Who You'll Work Closely With

Abhi Sastri

Founder & CEO

Chase Overcash

CTO

What You'll Do
  • Design, develop, and deploy reinforcement learning–based control policies for real-world physical systems (cooling, power, airflow, thermodynamics, etc.).

  • Build and refine digital twin and simulation environments to accelerate training, testing, and Sim2Real deployment.

  • Conduct lab-based and field-based experiments to validate model performance under noisy, dynamic, and safety-critical conditions.

  • Analyze telemetry, time-series, and sensor data to evaluate model reliability, interpret failure cases, and propose improvements.

  • Support integration of LLM-based tools and workflows into the AI control pipeline where relevant (knowledge distillation, inference orchestration, etc.).

  • Lead or contribute to scientific documentation: whitepapers, internal reports, and peer-reviewed publications.

  • Push the frontier of physical-world AI, where physics, reinforcement learning, and industrial automation meet.

  • Collaborate with controls, software, and field engineering teams to integrate models into production-scale data centers and energy systems.

Your Background
  • Bachelor's degree required in Computer Science, Mechanical/Electrical Engineering, Applied Physics, Controls, or related field.

    Master's or Ph.D. strongly preferred for the AI Scientist tier.
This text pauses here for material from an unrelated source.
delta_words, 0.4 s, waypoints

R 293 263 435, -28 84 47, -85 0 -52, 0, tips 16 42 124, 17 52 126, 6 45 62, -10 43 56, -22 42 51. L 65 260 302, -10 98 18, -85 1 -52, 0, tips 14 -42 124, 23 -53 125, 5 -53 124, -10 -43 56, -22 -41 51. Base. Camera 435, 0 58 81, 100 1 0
  • 2+ years of hands-on experience applying ML to real-world physical, robotic, industrial, or control systems.

  • Proficiency in Python and ML frameworks (PyTorch, TensorFlow); experience with RL libraries.

  • Strong grounding in at least one of: control theory, model-predictive control (MPC), system identification, thermal/fluids, power systems, or industrial automation.
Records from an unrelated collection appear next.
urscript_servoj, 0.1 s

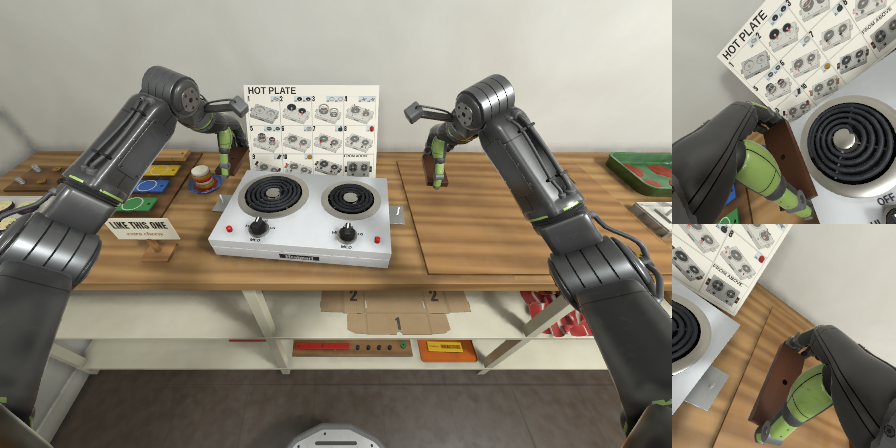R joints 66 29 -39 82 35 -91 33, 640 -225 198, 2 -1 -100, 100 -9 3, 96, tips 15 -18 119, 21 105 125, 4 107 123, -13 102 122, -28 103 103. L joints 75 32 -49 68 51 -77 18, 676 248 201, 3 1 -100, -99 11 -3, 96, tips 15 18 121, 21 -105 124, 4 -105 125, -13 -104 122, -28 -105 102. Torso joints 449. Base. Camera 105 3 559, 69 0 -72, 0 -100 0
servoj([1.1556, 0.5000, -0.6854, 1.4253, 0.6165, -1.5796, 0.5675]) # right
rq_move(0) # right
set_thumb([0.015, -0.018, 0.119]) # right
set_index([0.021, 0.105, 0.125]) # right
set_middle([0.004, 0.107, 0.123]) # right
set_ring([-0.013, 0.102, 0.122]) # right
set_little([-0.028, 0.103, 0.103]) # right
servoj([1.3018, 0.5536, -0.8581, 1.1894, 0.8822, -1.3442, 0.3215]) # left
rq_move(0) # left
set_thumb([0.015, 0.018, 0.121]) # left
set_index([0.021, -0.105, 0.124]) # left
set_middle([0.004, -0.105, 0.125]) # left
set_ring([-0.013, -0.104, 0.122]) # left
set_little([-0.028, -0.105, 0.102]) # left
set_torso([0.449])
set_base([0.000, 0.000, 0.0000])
  • Experience working with telemetry/sensor data from PLCs, SCADA, IoT, or industrial control systems.

  • Familiarity with cloud or edge deployment (AWS/Azure, on-prem GPUs, embedded compute).
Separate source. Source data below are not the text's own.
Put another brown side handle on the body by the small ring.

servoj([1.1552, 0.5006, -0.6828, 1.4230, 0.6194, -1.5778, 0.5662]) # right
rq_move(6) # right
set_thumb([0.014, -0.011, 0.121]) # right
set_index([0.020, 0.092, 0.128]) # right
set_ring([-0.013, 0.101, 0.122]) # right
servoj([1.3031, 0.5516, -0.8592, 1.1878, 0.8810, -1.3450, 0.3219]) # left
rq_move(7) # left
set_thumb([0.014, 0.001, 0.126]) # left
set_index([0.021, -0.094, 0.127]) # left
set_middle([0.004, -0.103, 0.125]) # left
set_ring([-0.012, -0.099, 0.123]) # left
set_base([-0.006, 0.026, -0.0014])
  • Ability to move between research, experimentation, and deployment at startup speed.

Bonus Points
  • Experience deploying AI in data centers, utilities, industrial automation, HVAC, or energy systems.

  • Experience with digital twins, physics engines (Modelica, Simulink, custom simulators).

  • Publications, patents, or open-source work in RL, controls, or applied physical AI.

  • Experience with Sim2Real transfer, safety-critical RL, or physics-informed ML.

  • Experience with LLMs, agentic AI workflows, or hybrid RL + LLM systems.

Culture Fit
  • You are energized by hard problems and high-stakes environments.

  • You want to touch hardware, not just notebooks.

  • You believe AI belongs in the physical world, not just on cloud GPUs.

  • You thrive in "build it, ship it, iterate" environments rather than academic cycles.

  • Due to our mission-critical work, you are eager to help teammates and co-workers during holidays, weekends, and emergencies.

  • You are cordial and over-communicate with teammates, co-workers, and management.

Benefits

Competitive Salary

Attractive compensation package, including equity options.

Benefits

Comprehensive health, dental, and vision insurance, along with other standard benefits.

Work Environment

A dynamic and collaborative San Francisco Bay Area work environment.

Growth Opportunities

Opportunities for professional growth and development, with the chance to shape the future of technology in the industry.